While I’ve never had the opportunity to hear one in person, nearly anyone involved in the world of music is aware of the near-legendary quality of the instruments created by Italian violin maker Antonio Stradivari. It appears that scientists may have narrowed down one intriguing factor in what makes a Stradivarius sound the way it does — it’s all in the wood.
…a tree-ring dating expert at the University of Tennessee and a climatologist at Columbia University offer a new theory — the wood developed special acoustic properties as it was growing because of an extended period of long winters and cool summers.

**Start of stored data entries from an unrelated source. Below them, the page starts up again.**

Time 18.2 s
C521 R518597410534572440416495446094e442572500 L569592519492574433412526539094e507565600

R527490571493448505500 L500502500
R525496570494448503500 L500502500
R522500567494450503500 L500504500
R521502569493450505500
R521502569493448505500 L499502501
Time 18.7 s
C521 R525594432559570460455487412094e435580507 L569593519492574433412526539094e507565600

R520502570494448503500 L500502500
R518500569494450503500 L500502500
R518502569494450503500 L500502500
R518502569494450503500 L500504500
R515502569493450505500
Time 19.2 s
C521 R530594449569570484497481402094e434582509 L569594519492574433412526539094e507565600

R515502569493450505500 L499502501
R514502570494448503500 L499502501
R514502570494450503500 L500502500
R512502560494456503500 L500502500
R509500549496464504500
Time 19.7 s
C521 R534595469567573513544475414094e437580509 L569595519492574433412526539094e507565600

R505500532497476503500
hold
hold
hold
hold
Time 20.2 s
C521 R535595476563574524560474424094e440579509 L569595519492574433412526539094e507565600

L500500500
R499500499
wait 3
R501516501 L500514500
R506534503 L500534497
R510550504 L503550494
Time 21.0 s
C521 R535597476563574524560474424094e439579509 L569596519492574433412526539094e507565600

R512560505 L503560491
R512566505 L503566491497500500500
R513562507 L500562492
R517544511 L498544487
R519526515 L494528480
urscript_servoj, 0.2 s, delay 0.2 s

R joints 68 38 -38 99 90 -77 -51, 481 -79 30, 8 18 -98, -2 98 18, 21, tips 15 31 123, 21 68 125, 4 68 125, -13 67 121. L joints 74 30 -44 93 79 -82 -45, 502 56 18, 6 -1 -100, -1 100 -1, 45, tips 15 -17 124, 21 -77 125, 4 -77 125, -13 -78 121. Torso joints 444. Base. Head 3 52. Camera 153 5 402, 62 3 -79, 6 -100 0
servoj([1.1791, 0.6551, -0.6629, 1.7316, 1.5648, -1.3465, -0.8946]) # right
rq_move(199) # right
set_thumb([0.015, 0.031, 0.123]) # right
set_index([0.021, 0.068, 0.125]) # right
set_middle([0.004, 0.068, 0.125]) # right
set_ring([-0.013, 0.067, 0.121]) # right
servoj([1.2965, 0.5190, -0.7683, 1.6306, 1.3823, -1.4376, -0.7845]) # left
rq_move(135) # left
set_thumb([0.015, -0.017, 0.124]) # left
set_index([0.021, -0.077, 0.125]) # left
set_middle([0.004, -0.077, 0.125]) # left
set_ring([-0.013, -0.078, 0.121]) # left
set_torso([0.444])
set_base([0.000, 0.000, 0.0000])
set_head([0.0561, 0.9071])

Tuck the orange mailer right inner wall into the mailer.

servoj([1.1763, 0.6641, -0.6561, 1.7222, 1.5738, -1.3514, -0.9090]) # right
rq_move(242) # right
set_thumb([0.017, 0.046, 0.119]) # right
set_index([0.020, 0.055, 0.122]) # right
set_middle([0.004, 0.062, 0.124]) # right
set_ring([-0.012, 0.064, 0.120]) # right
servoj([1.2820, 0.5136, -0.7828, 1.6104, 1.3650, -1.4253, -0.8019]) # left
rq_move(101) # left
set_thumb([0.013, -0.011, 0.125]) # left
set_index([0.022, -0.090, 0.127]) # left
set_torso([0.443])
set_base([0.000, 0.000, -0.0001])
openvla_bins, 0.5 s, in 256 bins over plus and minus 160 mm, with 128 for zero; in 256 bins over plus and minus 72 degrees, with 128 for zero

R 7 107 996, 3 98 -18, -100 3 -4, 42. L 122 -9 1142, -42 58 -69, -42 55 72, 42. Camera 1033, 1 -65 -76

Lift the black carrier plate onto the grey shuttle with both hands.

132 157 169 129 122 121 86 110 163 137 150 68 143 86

Grissino-Mayer at Tennessee and Dr. Lloyd Burckle at Columbia suggest a “Little Ice Age” that gripped Europe from the mid-1400s until the mid-1800s slowed tree growth and yielded uncommonly dense Alpine spruce for Antonio Stradivari and other famous 17th century Italian violinmakers.
“I think it is very, very interesting, and it seems to me a valid observation,” said Helen Hayes, president of the New York-based Violin Society of America, which hired Grissino-Mayer to examine “The Messiah.”
“But on the other hand, nobody in this field … would ever say that if you put the best wood in the world in the hands of a mediocre maker that you would get a good instrument,” she said. “So it is never a complete explanation. Nor is the varnish nor any of the other things they have talked about. I would dare say there is no one piece of the puzzle.”